If $f:[0,1] \rightarrow \mathbb{R}$ is continuous function such that $f(0)=f(1)$ then there exists $ x\in [0,1]$ such that $f(x) = f(x+\frac{1}{n})$.

Question

If $f:[0,1] \rightarrow \mathbb{R}$ is a continuous function such that $f(0)=f(1)$, then there exists $ x\in [0,1]$ such that $f(x) = f(x+\frac{1}{n})$, where $n$ is any natural number.

Let $g(x)=f(x+\frac{1}{n})-f(x)$ on $[0,1-\frac{1}{n}]$. Now, $f$ is continuous function on closed interval.So, it must attain its bounds. Let $m$ be minima at $c_1 \in [0,1]$ and $M$ be maxima at $c_2 \in [0,1]$.

Now if $c_1,c_2 \in [0,1-\frac{1}{n}]$, apply IVT to $g(x)$ on $[c_1,c_2]$. If $c_1$ or $c_2 \in [0,1-\frac{1}{n}]$, apply IVT to $[c_1,c_1-\frac{1}{n}]$ or $[c_2,c_2-\frac{1}{n}]$ respectively. If $c_1,c_2$ both do not belong to $[0,1-\frac{1}{n}]$, then apply IVT to $g$ on $[c_1-\frac{1}{n},c_2-\frac{1}{n}]$.

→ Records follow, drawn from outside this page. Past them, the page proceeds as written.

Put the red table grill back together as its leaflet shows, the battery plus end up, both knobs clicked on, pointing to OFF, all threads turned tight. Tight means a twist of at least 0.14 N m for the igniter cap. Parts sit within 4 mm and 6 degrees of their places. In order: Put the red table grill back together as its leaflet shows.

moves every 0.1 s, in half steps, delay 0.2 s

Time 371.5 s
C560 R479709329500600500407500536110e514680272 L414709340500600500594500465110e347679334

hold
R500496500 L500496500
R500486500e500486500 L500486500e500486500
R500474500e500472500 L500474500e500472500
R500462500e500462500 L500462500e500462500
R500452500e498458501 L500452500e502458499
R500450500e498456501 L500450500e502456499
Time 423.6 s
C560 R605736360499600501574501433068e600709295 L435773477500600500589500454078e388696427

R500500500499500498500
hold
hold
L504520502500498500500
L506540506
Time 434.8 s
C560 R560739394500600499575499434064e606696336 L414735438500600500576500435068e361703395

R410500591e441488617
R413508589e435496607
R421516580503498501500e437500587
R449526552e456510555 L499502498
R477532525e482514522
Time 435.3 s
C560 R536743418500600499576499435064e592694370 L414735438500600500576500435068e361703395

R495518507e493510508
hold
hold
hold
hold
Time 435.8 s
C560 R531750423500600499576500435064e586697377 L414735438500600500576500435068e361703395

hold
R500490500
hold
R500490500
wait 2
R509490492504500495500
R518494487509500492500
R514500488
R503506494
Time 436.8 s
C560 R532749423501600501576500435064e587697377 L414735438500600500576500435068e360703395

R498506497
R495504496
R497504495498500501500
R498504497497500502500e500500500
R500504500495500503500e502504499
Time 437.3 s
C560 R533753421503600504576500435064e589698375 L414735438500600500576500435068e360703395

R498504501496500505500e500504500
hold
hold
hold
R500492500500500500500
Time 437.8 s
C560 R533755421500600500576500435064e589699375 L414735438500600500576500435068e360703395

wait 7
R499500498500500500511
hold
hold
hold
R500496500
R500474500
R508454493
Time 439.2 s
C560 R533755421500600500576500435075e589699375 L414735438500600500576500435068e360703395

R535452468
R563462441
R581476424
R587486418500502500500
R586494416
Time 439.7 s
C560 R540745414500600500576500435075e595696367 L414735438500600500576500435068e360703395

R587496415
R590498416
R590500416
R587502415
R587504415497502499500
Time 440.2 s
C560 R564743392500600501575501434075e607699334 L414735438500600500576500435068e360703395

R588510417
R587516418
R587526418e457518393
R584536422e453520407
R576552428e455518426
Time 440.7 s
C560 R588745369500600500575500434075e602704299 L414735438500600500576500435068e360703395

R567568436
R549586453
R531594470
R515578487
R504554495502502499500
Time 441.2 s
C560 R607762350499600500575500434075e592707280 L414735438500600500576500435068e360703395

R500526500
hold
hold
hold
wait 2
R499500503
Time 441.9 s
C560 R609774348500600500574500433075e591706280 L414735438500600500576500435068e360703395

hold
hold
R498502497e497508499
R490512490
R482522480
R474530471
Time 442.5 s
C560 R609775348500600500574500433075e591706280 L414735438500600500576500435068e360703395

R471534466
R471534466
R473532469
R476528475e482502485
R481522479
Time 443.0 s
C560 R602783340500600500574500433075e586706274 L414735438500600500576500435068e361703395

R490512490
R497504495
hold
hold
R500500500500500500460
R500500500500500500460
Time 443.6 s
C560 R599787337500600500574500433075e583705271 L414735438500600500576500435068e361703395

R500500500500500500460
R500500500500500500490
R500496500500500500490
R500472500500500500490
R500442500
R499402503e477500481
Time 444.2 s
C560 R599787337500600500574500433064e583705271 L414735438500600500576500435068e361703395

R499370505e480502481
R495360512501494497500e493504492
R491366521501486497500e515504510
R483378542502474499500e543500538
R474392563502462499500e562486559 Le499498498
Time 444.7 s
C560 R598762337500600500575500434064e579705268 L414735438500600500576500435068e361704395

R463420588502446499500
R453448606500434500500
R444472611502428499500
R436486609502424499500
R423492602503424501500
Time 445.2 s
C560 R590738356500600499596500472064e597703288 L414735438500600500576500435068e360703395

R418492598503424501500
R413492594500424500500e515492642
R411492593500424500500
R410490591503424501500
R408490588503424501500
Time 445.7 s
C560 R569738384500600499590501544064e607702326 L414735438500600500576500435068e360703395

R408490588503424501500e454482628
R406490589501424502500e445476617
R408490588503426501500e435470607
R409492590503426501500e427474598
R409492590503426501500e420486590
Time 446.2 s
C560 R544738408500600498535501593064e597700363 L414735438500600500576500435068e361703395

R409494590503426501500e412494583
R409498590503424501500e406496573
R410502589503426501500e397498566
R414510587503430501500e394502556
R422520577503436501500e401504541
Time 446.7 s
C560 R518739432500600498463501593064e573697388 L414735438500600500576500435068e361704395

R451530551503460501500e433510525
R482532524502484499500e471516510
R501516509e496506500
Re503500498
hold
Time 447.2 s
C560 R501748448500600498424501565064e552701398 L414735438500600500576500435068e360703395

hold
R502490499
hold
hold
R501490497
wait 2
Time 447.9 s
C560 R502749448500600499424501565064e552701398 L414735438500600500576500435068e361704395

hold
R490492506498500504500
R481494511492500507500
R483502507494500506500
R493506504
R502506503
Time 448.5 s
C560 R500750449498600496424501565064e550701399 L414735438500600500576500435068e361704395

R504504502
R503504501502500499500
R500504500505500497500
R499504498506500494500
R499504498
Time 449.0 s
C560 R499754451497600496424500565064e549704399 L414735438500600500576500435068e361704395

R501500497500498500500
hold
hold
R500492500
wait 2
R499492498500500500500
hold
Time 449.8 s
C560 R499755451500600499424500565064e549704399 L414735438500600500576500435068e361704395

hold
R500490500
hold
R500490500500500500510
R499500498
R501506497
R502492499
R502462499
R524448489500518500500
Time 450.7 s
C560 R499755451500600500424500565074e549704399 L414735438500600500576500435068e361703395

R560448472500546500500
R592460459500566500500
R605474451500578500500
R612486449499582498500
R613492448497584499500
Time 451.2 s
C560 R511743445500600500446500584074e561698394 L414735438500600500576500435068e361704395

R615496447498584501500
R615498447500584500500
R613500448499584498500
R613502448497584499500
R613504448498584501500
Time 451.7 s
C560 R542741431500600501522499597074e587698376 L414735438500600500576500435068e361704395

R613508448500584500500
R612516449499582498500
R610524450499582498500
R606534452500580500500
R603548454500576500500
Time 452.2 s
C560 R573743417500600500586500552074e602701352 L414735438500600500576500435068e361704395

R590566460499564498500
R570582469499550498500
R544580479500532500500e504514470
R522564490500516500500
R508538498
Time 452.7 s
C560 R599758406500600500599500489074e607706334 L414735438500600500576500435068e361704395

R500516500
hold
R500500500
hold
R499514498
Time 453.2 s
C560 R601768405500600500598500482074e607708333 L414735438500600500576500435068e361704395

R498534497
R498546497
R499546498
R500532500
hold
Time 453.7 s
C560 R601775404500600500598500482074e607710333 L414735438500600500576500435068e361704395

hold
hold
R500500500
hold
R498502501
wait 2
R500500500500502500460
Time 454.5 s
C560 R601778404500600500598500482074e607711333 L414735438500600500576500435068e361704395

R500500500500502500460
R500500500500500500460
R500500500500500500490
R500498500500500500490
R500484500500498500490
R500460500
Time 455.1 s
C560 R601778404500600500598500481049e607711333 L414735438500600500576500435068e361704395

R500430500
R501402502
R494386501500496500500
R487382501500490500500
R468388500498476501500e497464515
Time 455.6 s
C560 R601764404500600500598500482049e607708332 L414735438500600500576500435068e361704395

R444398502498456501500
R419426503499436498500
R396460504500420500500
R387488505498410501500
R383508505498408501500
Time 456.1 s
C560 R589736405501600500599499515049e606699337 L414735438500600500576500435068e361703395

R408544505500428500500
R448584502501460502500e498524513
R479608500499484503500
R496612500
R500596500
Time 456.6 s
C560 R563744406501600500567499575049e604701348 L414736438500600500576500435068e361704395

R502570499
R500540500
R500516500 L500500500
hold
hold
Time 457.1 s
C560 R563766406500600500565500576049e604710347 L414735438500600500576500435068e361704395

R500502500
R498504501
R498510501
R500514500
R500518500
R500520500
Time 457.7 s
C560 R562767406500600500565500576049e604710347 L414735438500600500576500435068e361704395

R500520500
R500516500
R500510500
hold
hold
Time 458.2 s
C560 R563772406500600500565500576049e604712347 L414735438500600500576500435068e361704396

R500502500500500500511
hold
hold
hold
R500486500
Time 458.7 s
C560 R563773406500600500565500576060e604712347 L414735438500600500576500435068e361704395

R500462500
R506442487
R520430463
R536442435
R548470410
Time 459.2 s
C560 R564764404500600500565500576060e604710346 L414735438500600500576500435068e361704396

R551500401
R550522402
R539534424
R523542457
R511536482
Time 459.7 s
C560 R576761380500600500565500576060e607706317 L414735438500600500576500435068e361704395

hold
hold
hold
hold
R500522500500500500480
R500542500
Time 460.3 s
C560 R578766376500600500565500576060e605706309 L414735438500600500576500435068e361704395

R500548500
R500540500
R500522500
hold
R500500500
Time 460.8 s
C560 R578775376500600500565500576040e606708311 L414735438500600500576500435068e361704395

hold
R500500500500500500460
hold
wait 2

Is this proof correct? Thanks.

Answer 1

I don't see what your last paragraph leads to. And you must use the fact that $n\in \Bbb N$ because if $r\in (0,1)\setminus \{1/n: n\in \Bbb N\}$ then there is a continuous $f:[0,1]\to \Bbb R$ with $f(0)=f(1),$ such that $f(x)\ne f(x+r)$ for all $x\in [0,1-r].$

I saw this in American Mathematical Monthly. The title was (approximately?) The Theorem Of The Horizontal Chord. The idea is that $$\sum_{j=0}^{n-1}g(j/n)=\sum_{j=0}^{n-1}f((j+1)/n)-f(j/n)=$$ $$=f(1)-f(0)=0 $$ so the members of $\{g(j/n):j=0,...,n-1\}$ cannot be all positive or all negative, so by the IVT, $g(x)$ must be $0$ for some $x\in [0,1-1/n].$